Dataset Preprocessing for Skyfall-GS

This repository is forked from Kai-46/SatelliteSfM. Special thanks to Kai Zhang for the original work!

This repository provides tools for preparing datasets for Skyfall-GS from two different sources:

COLMAP reconstructions - Convert existing COLMAP sparse reconstructions
Satellite imagery - Process satellite images with RPC camera models

COLMAP Dataset Conversion

If you already have reconstruction results from COLMAP, you can convert them using the provided script.

Usage

python convert_colmap_datasets.py -s /path/to/colmap_output [--skip_calibration]

What it does

This script:

Reads camera data from the COLMAP sparse model located at <dataset>/sparse/0
Generates transforms_train.json and transforms_test.json in the dataset directory
Automatically rotates and centers cameras so that:
- The look-at point is at the scene origin
- The up vector is (0, 0, 1)

✓ Dataset Ready! After conversion, your dataset is ready for training with Skyfall-GS. Head over to the Skyfall-GS repository to train 3DGS models on your prepared dataset.

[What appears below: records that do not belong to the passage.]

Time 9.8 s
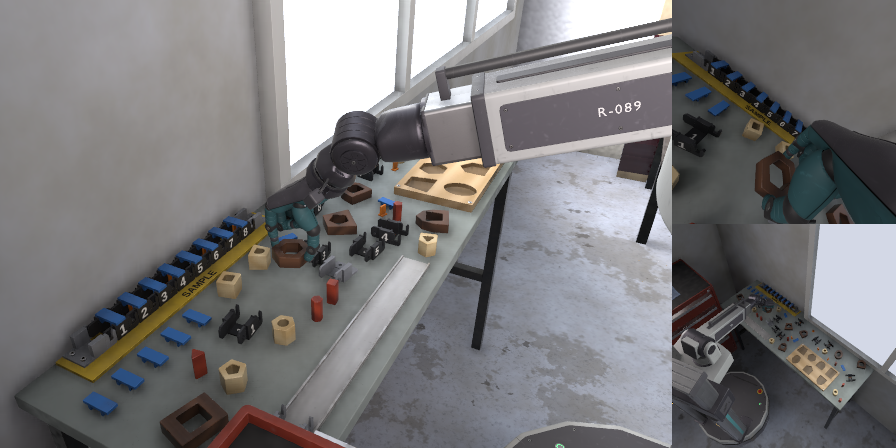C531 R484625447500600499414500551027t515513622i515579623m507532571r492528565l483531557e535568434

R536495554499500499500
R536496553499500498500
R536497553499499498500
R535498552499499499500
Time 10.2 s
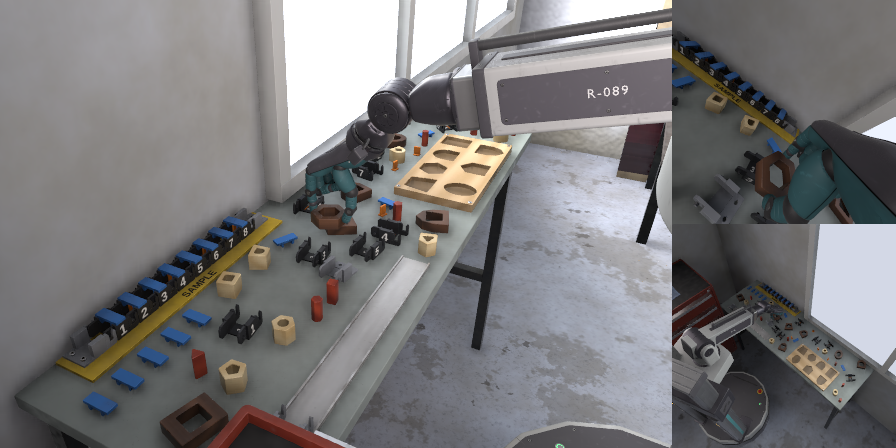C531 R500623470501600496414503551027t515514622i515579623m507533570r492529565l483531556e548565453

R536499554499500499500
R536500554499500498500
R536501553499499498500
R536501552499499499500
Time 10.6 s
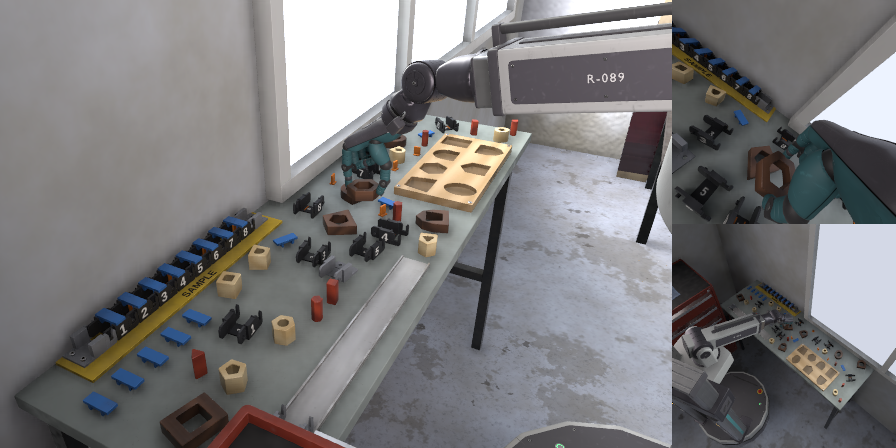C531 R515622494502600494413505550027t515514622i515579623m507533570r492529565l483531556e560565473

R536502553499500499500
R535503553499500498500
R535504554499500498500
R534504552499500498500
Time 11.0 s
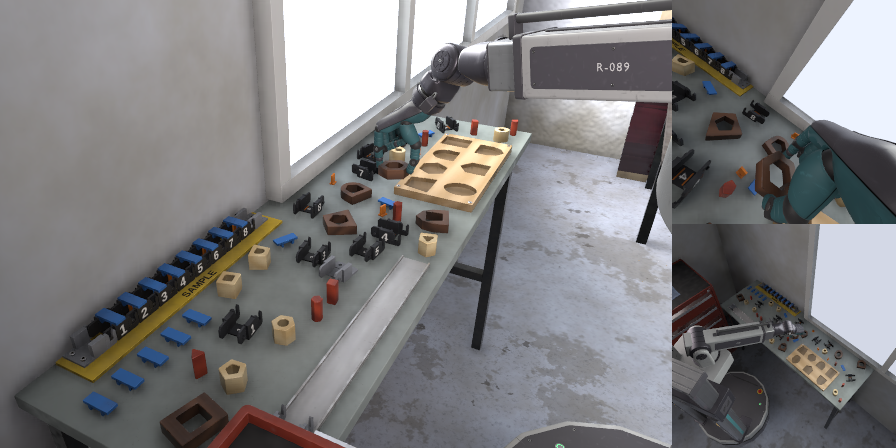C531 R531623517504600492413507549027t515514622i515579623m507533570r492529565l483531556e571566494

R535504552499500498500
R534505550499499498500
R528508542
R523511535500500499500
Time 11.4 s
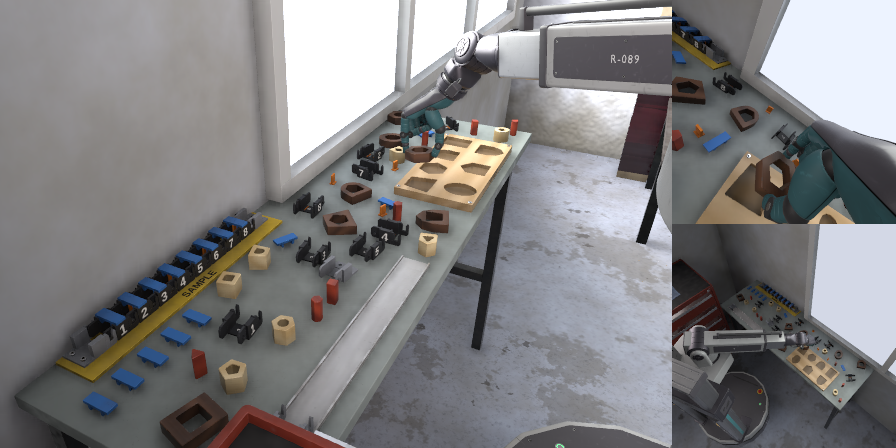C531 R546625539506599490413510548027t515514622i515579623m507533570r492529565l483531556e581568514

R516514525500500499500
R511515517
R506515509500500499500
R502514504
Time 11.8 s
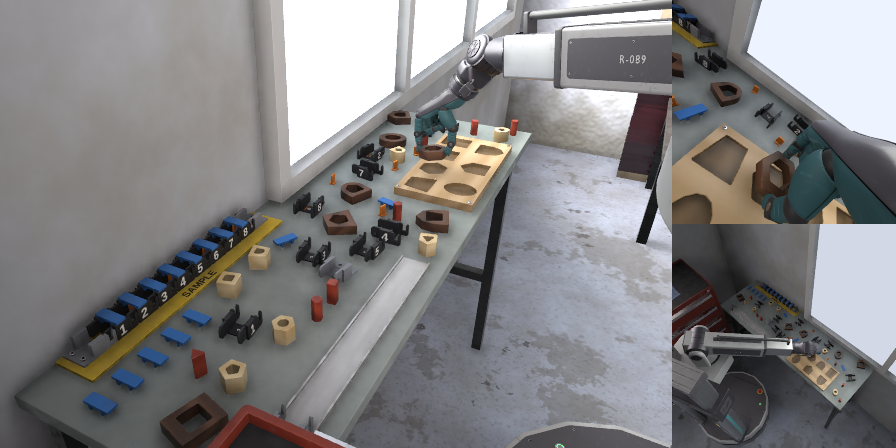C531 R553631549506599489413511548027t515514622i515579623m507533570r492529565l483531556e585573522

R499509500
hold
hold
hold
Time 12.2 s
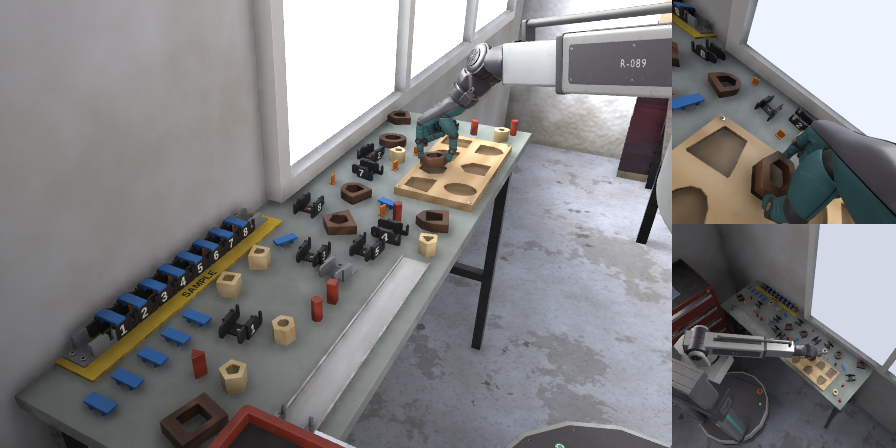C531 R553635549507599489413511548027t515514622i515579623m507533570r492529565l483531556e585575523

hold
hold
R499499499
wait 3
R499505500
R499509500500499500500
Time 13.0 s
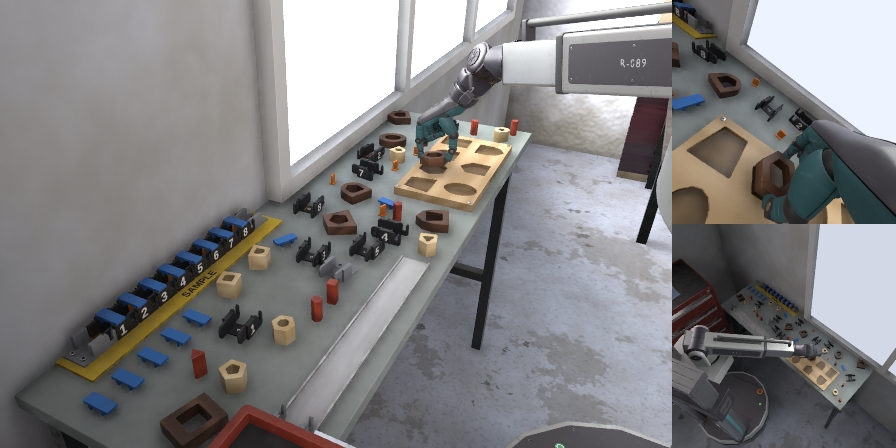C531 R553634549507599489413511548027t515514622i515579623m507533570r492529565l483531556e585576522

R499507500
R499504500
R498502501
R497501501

Satellite Imagery Processing

What is RPC (Rational Polynomial Camera) Model?

The RPC (Rational Polynomial Camera) model is a standard camera model used in satellite imagery that describes the relationship between 3D world coordinates and 2D image coordinates using rational polynomial functions.

Overview

Unlike traditional pinhole camera models used in computer vision, satellite imagery requires a different approach due to:

Orbital motion - The satellite is moving during image capture
Earth curvature - Large ground coverage areas where Earth's curvature matters
Atmospheric effects - Refraction and distortion through the atmosphere
Complex optics - Push-broom sensors and other specialized imaging systems

The RPC model provides a generalized, vendor-agnostic representation that abstracts away these complexities into a mathematical model.

Mathematical Formulation

The RPC model uses rational polynomials to map between:

(Lat, Lon, Alt) - 3D world coordinates (latitude, longitude, altitude)
(Row, Col) - 2D image pixel coordinates

The transformation is expressed as:

Row = P1(X,Y,Z) / P2(X,Y,Z)
Col = P3(X,Y,Z) / P4(X,Y,Z)

Where:

P1, P2, P3, P4 are polynomial functions (typically cubic, with up to 20 coefficients each)
X, Y, Z are normalized 3D coordinates derived from Lat, Lon, Alt

For more technical details, see the RPC specification (GeoTIFF format).

Installation

Requirements:

Linux machine with at least one GPU
Conda package manager

Setup:

. ./env.sh

Download DFC2019 Dataset

This repository processes satellite imagery in .tif format with RPC camera metadata, following the format used in the public benchmark: DFC2019 Track 3: Multi-View Semantic Stereo.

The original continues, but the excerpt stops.